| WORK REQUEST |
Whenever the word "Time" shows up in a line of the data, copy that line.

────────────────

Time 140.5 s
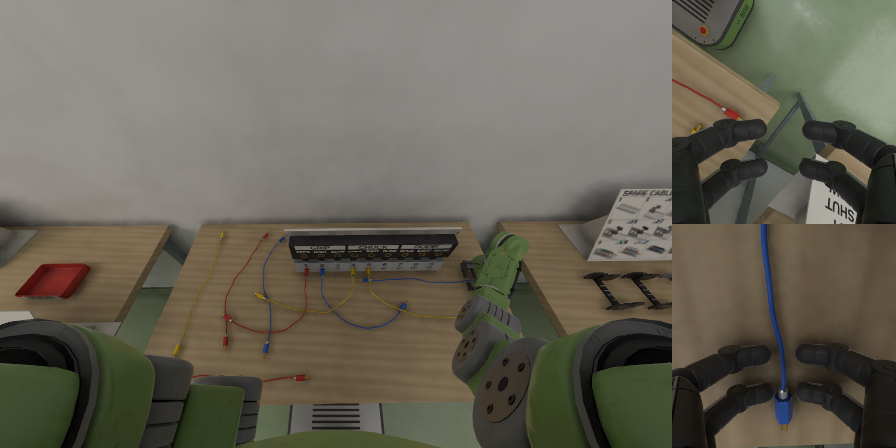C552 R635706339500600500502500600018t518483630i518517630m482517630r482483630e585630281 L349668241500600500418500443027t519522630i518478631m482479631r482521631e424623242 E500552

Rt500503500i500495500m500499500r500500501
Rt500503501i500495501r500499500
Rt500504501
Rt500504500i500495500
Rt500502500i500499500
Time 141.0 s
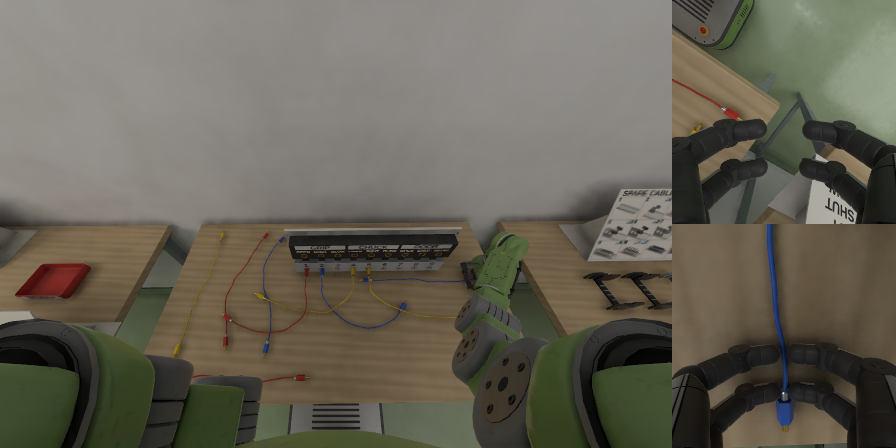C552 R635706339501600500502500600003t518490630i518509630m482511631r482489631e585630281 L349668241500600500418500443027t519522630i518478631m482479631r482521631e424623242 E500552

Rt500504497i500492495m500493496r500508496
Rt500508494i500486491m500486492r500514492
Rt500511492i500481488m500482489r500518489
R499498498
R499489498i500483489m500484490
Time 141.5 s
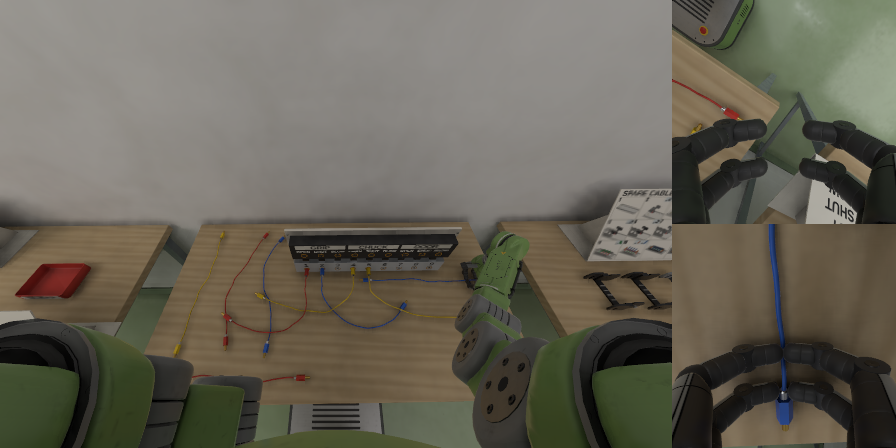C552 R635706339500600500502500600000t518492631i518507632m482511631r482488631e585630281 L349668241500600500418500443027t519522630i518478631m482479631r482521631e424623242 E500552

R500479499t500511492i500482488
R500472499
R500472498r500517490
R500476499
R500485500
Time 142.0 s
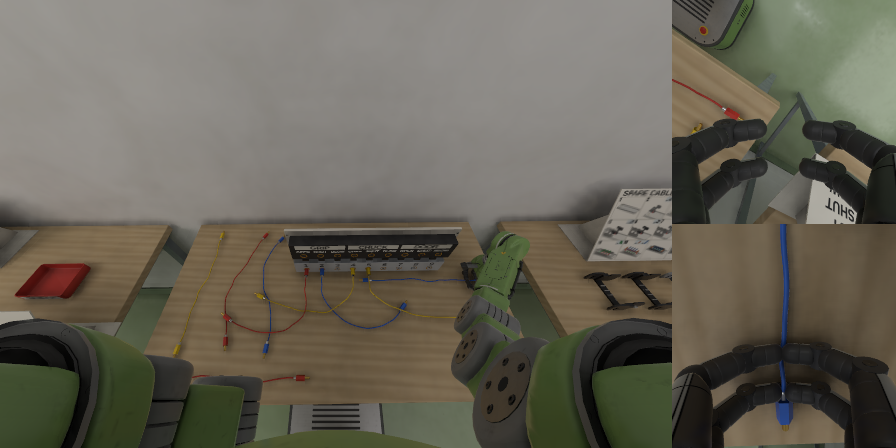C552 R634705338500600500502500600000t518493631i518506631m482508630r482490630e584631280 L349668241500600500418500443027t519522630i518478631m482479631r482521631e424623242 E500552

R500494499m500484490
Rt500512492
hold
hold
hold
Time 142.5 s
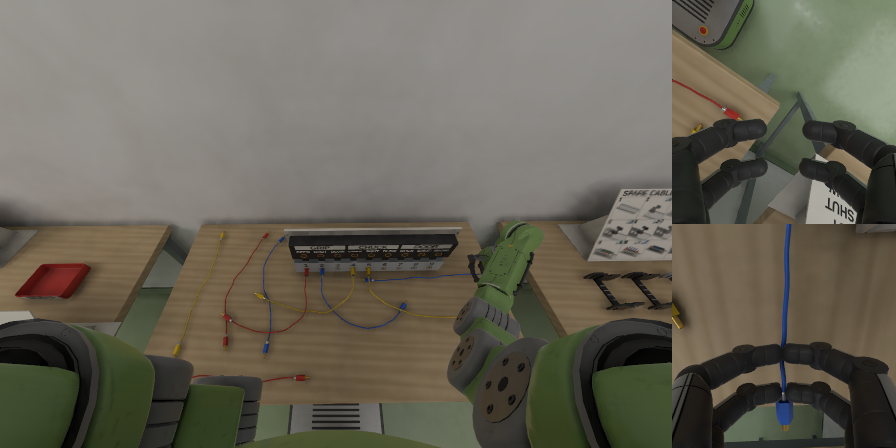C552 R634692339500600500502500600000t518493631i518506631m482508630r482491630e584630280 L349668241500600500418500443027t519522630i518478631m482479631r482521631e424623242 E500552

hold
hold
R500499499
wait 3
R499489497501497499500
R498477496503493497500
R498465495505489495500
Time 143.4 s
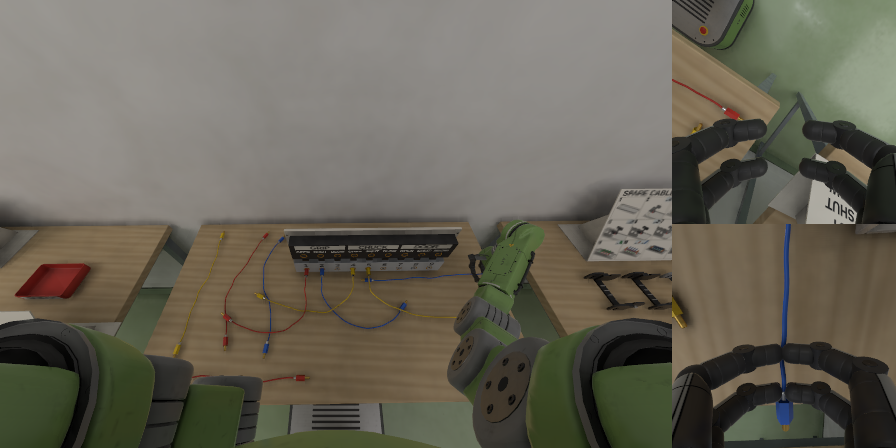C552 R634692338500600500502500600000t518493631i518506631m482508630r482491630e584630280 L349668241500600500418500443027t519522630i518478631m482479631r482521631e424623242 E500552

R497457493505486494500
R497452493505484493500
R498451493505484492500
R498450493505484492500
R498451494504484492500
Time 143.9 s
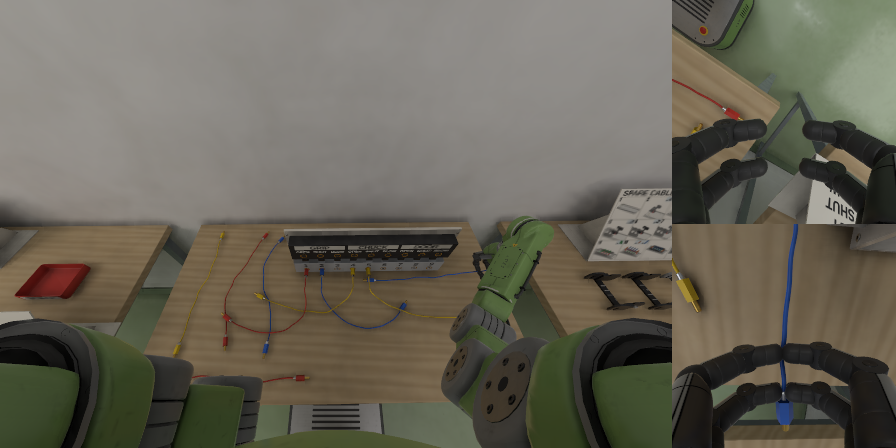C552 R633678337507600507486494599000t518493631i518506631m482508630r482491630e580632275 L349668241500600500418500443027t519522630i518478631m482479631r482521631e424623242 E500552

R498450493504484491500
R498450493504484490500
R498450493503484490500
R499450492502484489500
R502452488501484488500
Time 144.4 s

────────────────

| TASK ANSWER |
Time 140.5 s
Time 141.0 s
Time 141.5 s
Time 142.0 s
Time 142.5 s
Time 143.4 s
Time 143.9 s
Time 144.4 s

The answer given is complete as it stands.